Saturday, LeMoyne-Owen student government president SimmieRay Dinkins said Farrakhan's sometimes-provocative remarks were no deterrent in the school's pursuit of him as the conference's keynote speaker.
"I think as part of any kind of educational environment, you have to analyze for yourself controversial figures in order to truly educate yourself," Dinkins said. "If you have someone who believes the same thing you believe and says the same things you say, then you're not really challenging your mind. So this really is not about necessarily endorsing what he says or not endorsing what he says. It's simply about educating ourselves."
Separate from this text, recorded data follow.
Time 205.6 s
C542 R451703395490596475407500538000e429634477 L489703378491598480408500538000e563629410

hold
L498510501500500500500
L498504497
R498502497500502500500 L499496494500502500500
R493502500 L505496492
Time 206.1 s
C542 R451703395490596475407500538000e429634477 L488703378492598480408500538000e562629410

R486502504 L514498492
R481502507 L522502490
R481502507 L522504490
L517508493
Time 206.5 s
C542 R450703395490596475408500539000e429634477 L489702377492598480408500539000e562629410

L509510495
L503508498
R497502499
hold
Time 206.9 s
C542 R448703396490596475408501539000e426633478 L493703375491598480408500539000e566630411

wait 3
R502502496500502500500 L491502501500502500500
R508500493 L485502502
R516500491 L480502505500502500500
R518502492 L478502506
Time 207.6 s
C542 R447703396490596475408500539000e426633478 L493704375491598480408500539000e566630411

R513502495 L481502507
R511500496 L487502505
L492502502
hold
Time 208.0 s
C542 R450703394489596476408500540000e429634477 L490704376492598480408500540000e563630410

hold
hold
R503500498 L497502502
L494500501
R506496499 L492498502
Farrakhan prefaced his address by saying, "I didn't come here today to stir up your emotions, I came to cause you to think."
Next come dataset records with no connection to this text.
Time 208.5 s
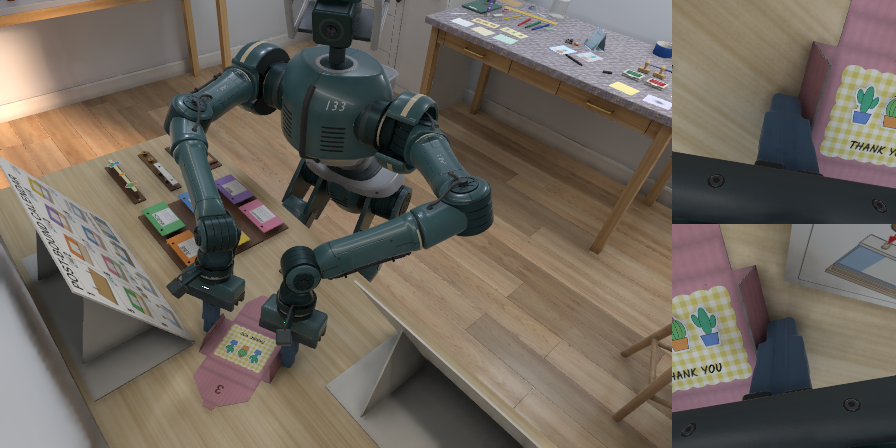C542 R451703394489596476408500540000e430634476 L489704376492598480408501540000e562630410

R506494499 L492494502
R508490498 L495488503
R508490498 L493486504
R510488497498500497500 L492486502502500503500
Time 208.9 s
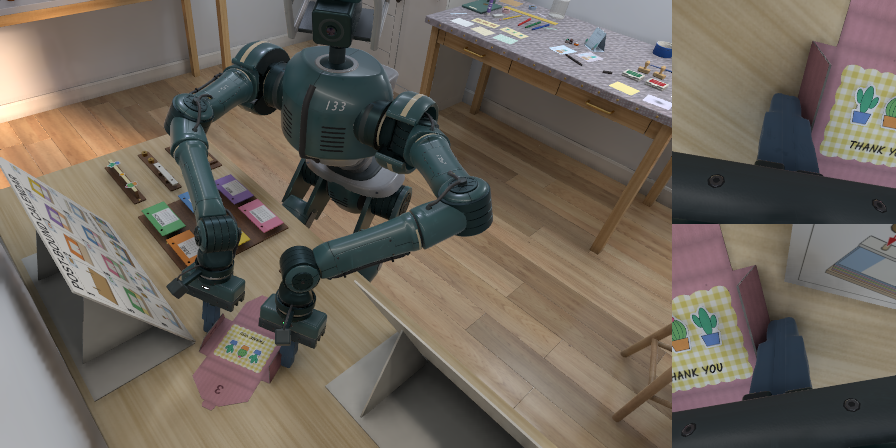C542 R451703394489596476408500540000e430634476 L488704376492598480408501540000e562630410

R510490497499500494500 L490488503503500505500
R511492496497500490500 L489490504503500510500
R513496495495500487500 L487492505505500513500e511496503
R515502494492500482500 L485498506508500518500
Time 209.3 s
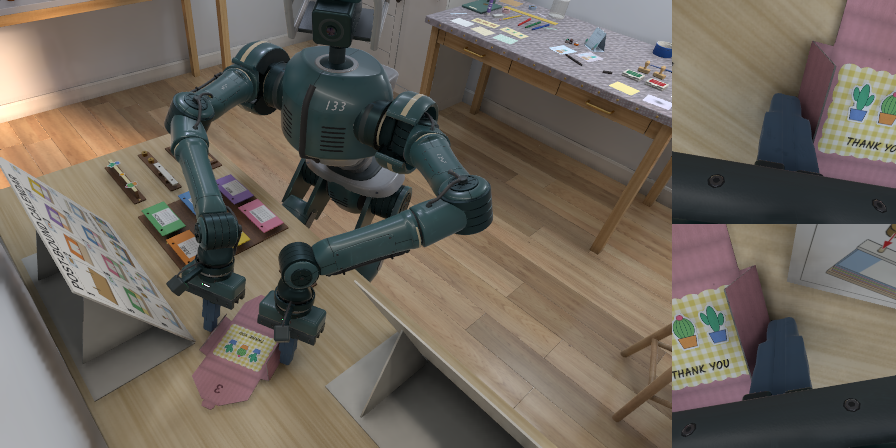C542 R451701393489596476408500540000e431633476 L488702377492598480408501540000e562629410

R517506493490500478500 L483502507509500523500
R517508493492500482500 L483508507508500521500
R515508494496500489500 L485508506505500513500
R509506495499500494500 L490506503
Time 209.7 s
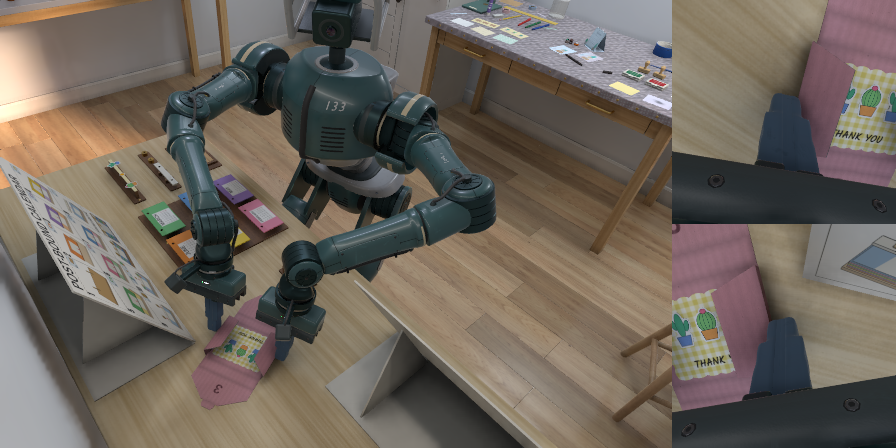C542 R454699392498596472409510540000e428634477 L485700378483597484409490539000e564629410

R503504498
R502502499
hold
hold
Most subjects raised by Farrakhan were tied to religion, including education, which he said is worse for excluding religious teachings from the classroom.
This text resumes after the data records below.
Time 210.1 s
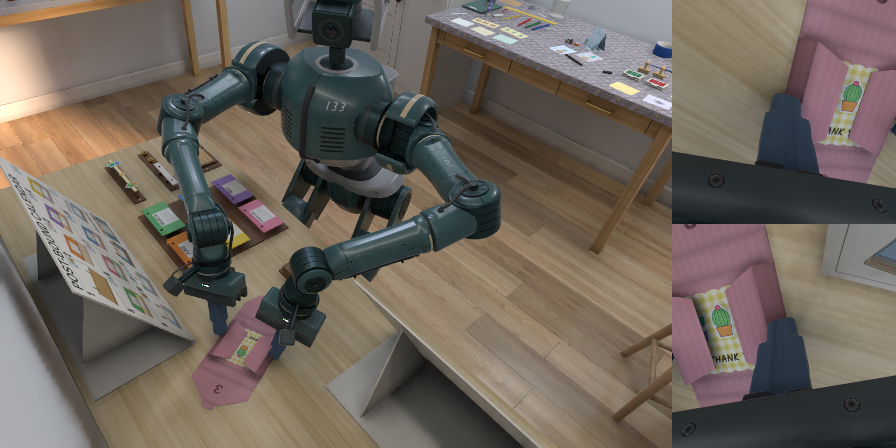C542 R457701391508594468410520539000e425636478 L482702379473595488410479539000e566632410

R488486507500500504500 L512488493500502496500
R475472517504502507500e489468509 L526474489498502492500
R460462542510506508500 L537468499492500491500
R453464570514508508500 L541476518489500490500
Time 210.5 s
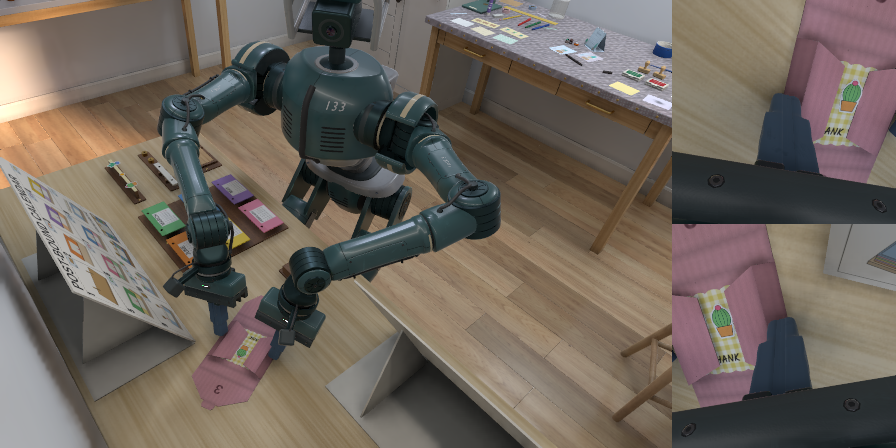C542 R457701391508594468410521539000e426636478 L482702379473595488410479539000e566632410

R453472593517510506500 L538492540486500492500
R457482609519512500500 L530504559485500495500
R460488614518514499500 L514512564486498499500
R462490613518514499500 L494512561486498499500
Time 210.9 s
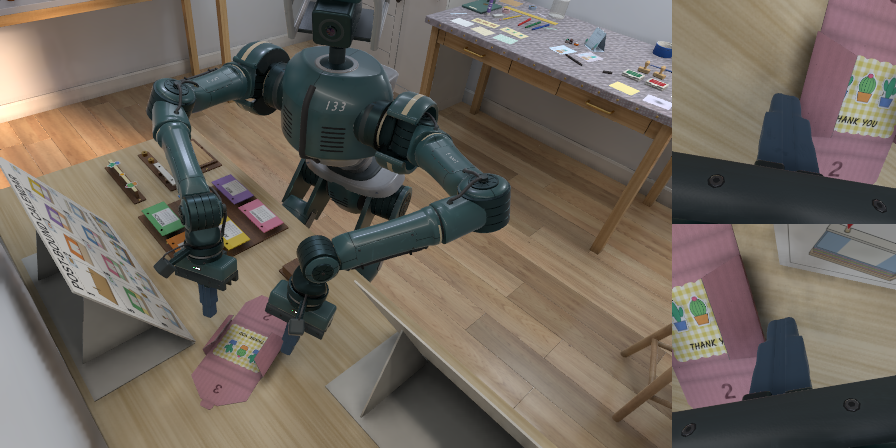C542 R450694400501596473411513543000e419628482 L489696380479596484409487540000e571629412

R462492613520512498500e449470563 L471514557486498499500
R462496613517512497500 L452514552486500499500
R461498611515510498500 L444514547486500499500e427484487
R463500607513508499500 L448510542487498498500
"Education begins with God, and without God you don't have a true education, for everything that you've studied is based on what God created," Farrakhan said. "But (students) are not allowed to pray, and God is taken out of the classroom. No wonder the schools are going to hell and taking the children with them."
He was also critical of the treatment of African-Americans, saying little has actually changed socially in the decades since the civil rights movement.
"What makes you a man is that you're able to do it for yourself, but what makes you a boy is that in 2012, we are still asking the same 'man' that our fathers and our great-grandfathers asked for things," he said. "You today, with a college education, are begging the white man for the crumbs that fall from his table."
LeMoyne-Owen president Johnnie B. Watson said he was pleased to host Farrakhan, whom he called "an iconic figure."